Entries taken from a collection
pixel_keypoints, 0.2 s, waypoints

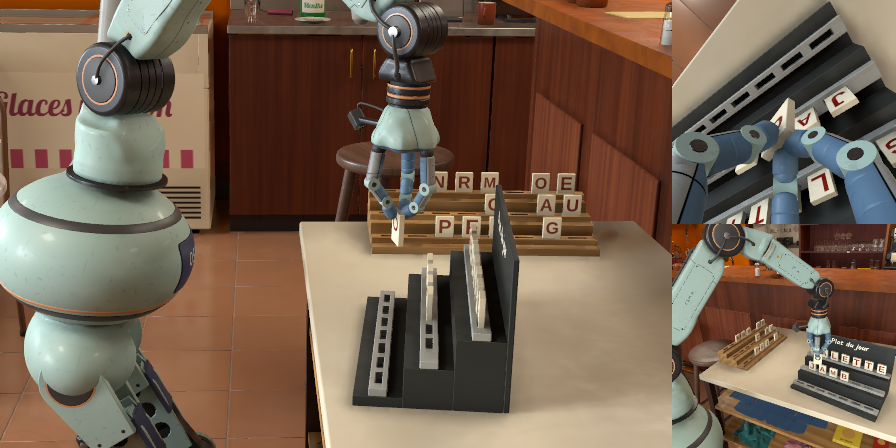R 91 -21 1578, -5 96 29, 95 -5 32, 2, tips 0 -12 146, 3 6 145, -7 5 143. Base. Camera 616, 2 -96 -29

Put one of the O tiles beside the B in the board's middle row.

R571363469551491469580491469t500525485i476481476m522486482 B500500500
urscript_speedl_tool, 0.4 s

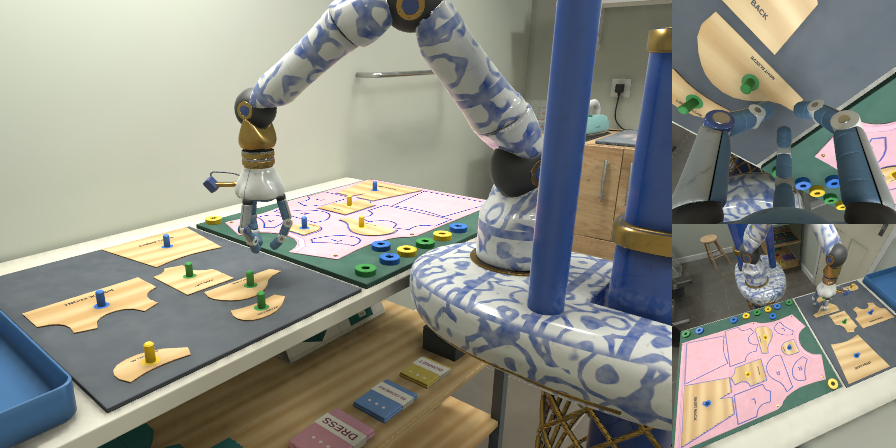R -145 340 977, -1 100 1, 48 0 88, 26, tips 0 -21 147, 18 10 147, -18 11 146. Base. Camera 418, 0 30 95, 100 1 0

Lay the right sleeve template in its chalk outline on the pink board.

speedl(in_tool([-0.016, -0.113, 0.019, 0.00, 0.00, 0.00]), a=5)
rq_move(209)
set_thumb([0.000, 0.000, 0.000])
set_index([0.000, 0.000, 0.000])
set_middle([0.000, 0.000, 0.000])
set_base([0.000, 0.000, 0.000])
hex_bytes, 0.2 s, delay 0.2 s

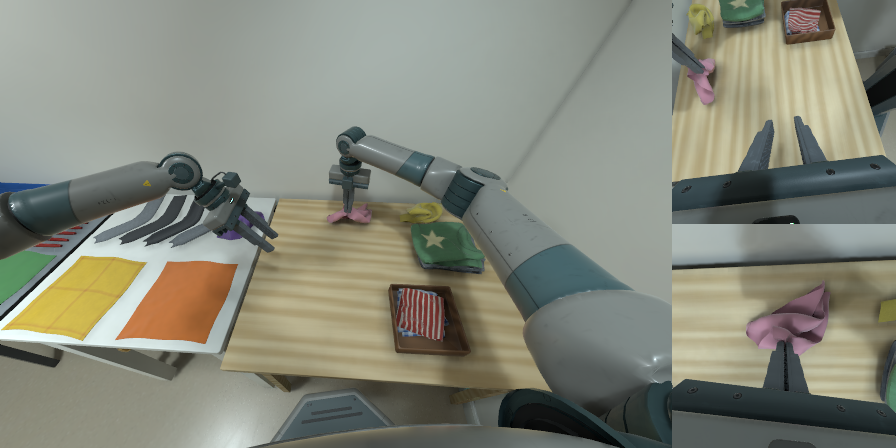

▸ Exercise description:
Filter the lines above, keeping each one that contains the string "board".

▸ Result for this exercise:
Put one of the O tiles beside the B in the board's middle row.
Lay the right sleeve template in its chalk outline on the pink board.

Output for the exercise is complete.